Wer Vollzeit mit Kindererziehung nicht zeitlich und ohne Burnout unter den Hut bekommt, könnte vielleicht wenigstens bei einem Teil der Dinge, die er mit dem Gehalt eines Vollzeitjobs überflüssigerweise dann kauft, überlegen, ob diese Dinge oder Vergnügen (sic!) es wert sind, dafür den Preis zu zahlen, mehr oder weniger Zeit für Familie zu haben.

Und welche nötigen oder nicht nötigen Kosten des Lebensunterhalts von Kleidung bis Urlaub (und welcher Art und nachhaltigem, soll heissen: längerfristigem Wert diese sind) reduziert werden können. Wir (nicht wenige von Ihnen ebenfalls?) sind als Kinder nicht daran eingegangen, dass wir Kleidung nacheinander getragen und aufgetragen und in Verwandtschaft und Bekanntschaft und Kollegen ausgetauscht und weitergegeben und -getragen haben. Selbstgenähte und -gestrickte, wie gekaufte. Die sich damit weit besser amortisierte, als lowprize-Klamotten aus Läden, über die sich jeder aufregt, wo sie produzieren, wie schlecht die Ware sei , aus welchem Ländern und Produktionsstättensie kommen u.a.m.

Wer weniger als Vollzeit tätig ist, kann mit üblichen Kita-Zeiten nicht nur besser zurechtkommen, sondern auch für sich und die Kinder und Familie Stressfaktoren der Hetze reduzieren, wo oft beklagt nicht mal mehr Zeit zum Einkauf bliebe – der Lebensmittel. Gesünderer Lebensmittel als Fastfood und Fertiggerichte.

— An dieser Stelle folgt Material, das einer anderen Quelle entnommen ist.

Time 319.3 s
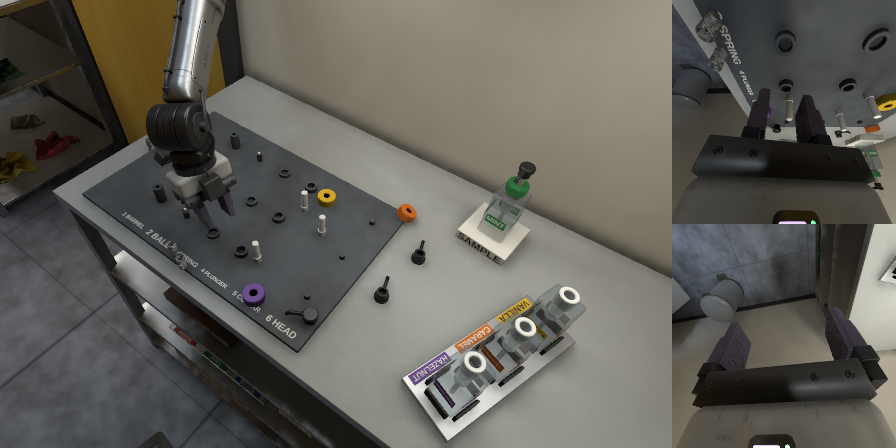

Nur einige Gedanken, ob und wer die Unvereinbarkeit von Familie und Arbeit vielleicht auch selbst mit verursacht und damit eigene Überforderung durch selbstkritisch zu überdenkende Prioritäten.

Mit Blick auf Medien, die beklagen und kritisieren, dass Deutschland bei der Schaffung von Kinderbetreuungsplätzen in den zurückliegenden Jahren zwar  deutliche Fortschritte gemacht haben soll, so dass zunehmend mehr Mütter schon nach dem ersten Lebensjahr ihres Kindes zurück in den Beruf gehen. Aber die Belastung für Mütter wie Familien als nicht geringer oder besser zu bewältigen beklagen.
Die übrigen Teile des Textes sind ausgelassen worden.